The changes in this commit are large but also subtle, so
an explanation of how they came to be seems to make sense:

Earlier today I tried booting Haiku on QEMU under USB3 ... and
discovered that it didn't work, with the "Operation timed out"
message from in usb_disk upon failing a data transfer. Indeed,
turning on tracing showed no event was being posted for the
transfer. So, I downloaded QEMU's source code, turned on XHCI
debugging, and began tracing what was going on.

Eventually I determined by adding more and more printfs into QEMU's
XHCI implementation that what was occuring was that it was evaluating
a Link TRB, hitting an empty TRB, and then deciding that the TD (aka.,
the "run" of TRBs) was not ready to be consumed, and bailing.

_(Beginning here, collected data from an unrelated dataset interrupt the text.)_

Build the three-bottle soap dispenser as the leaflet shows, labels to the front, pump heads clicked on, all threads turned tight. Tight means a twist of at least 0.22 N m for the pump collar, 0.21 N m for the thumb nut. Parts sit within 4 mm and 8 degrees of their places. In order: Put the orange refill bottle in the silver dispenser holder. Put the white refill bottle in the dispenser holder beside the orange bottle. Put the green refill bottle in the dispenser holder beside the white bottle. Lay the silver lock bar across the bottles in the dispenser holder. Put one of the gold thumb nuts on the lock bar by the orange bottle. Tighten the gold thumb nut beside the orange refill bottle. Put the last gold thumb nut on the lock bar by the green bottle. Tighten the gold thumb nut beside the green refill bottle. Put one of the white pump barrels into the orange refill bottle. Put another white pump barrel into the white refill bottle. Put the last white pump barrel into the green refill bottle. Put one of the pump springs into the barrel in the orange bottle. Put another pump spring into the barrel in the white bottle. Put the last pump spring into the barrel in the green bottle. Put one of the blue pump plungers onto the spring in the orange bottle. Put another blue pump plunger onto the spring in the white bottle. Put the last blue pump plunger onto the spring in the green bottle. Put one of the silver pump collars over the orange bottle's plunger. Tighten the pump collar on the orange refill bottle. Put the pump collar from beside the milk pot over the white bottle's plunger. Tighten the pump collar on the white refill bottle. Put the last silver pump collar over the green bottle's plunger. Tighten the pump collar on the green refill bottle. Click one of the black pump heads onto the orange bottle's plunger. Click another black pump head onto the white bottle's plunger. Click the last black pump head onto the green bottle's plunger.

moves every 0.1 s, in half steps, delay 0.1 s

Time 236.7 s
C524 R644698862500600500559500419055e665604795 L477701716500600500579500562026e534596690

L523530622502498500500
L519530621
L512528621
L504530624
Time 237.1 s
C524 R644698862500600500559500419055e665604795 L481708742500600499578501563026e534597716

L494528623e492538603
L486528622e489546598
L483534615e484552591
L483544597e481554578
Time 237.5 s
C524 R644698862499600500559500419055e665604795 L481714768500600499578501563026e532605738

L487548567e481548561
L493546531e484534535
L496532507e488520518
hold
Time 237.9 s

In fact, that very condition (a link TRB leading to an empty TRB)
is precisely what _LinkDescriptorForPipe did before this commit.
We allocate only a small (8 before this commit, 16 + 1 after this
commit) TRB ring for each *endpoint*, and larger ones on a per-*transfer*
basis; and just write Link TRBs onto the Endpoint ring pointing to
the transfer TD, and then one at the end of each transfer TD leading
back to the endpoint ring.

The reason this occured inside usb_disk, and not earlier (e.g.
during descriptor fetching), is that QEMU has special logic around
determining transfer lengths of control transfers which made it
not perform the "TRB valid?" check after evaluating the Link TRB.
So, being implementation-defined behavior, I am guessing that
this same problem was also the cause of boot failures on real
hardware.

This also means that the problem was essentially a race condition,
as if we posted another transfer to the ring before it evaluated
the TRB, it would always work.

The solution of course is to put some valid TRB at the end of
every transfer on the Endpoint ring. A "no-op" would have done
the job (well, maybe not, it appears QEMU does not implement "no-op"
TRBs for some reason), but there was another feature of XHCI
that we did not take advantage of: Event Data TRBs. These provide
the "total transferred length" as well as the status, instead of
the "remaining length" of the final TRB.

This of course required refactoring the use of the CHAIN bit
and the IOC bit (namely, more or less all TRBs save the Event Data
get the CHAIN bit set, and none save Event Data get the IOC bit.)

There was also an update to the XHCI spec since I've last committed here,
so the new comments are in reference to the "XHCI 1.2" spec. (I'll
eventually find time to update the old ones.)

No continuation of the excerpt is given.